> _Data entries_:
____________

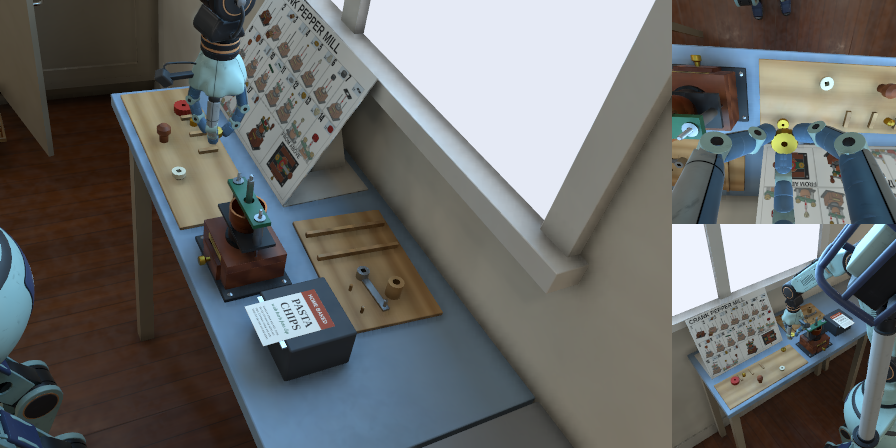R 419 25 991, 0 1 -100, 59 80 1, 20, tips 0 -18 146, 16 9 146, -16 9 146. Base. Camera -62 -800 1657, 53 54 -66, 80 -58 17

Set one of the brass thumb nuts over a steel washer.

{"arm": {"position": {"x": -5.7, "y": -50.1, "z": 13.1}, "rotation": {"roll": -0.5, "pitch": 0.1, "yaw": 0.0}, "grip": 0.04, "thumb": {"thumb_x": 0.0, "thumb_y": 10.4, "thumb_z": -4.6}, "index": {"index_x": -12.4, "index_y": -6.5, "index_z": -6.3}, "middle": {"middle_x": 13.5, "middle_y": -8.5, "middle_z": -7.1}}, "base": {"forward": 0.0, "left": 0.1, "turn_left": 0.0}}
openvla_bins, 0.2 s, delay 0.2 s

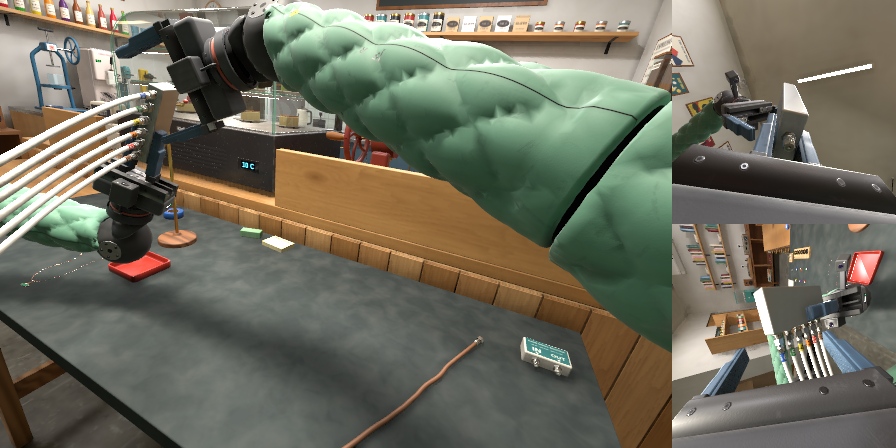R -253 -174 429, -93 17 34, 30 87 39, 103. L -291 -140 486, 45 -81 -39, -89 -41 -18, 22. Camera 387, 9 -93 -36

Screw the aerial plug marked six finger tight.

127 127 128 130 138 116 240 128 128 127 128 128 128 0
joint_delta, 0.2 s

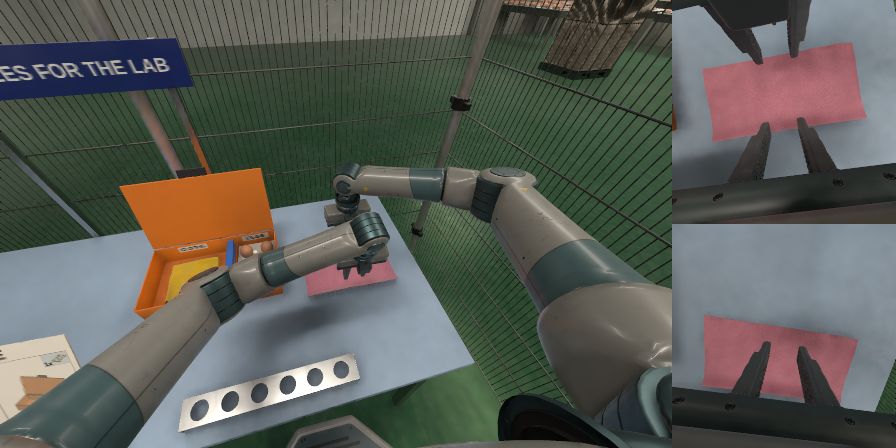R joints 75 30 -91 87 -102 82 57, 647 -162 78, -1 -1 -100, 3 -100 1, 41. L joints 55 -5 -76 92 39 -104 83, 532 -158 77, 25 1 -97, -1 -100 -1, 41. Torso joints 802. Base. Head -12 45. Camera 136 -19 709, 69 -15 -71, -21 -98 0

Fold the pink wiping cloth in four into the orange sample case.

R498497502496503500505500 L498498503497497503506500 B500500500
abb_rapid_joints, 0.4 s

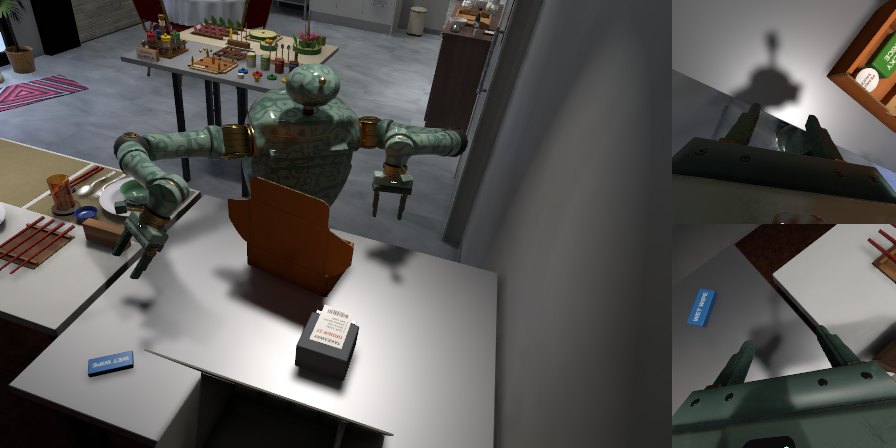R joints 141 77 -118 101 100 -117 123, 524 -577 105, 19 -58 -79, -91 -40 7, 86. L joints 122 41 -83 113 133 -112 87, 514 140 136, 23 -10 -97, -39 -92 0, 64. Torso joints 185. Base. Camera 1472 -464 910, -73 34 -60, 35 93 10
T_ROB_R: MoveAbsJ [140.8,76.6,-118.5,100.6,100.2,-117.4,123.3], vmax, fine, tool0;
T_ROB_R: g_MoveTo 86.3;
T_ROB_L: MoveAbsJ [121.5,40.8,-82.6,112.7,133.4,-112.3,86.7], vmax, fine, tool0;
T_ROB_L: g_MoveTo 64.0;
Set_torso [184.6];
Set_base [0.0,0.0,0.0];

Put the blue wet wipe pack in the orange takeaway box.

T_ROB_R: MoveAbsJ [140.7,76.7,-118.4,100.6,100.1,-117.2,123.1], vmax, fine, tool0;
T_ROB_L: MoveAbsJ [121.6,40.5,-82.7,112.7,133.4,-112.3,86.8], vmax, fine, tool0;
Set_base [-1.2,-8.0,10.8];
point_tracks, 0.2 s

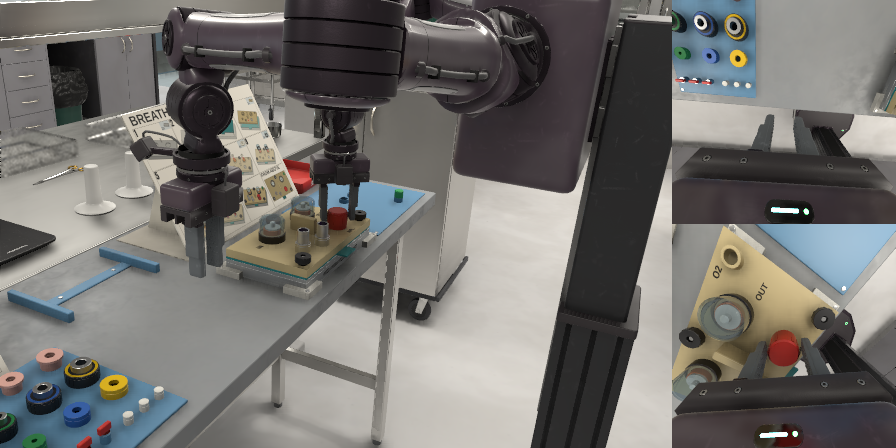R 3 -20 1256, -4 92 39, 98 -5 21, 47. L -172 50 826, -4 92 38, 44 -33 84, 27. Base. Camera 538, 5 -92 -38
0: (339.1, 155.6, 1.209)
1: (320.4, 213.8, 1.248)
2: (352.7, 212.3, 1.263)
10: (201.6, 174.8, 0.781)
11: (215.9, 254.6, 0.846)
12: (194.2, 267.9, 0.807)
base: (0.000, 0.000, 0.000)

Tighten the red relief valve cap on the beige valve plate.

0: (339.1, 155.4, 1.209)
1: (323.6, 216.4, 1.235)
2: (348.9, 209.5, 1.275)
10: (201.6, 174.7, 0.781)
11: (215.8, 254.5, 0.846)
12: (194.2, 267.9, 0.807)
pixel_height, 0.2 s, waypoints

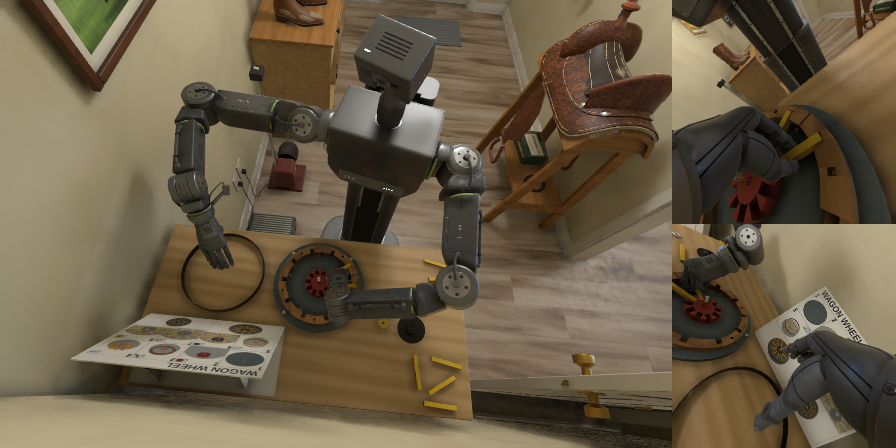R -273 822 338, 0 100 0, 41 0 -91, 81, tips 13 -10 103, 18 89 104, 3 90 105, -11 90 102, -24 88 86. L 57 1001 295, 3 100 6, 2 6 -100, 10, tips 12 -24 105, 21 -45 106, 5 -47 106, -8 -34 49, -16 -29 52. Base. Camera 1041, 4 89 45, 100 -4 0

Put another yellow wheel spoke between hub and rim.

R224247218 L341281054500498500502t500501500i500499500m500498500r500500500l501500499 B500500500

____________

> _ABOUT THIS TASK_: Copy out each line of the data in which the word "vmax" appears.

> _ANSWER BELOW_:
T_ROB_R: MoveAbsJ [140.8,76.6,-118.5,100.6,100.2,-117.4,123.3], vmax, fine, tool0;
T_ROB_L: MoveAbsJ [121.5,40.8,-82.6,112.7,133.4,-112.3,86.7], vmax, fine, tool0;
T_ROB_R: MoveAbsJ [140.7,76.7,-118.4,100.6,100.1,-117.2,123.1], vmax, fine, tool0;
T_ROB_L: MoveAbsJ [121.6,40.5,-82.7,112.7,133.4,-112.3,86.8], vmax, fine, tool0;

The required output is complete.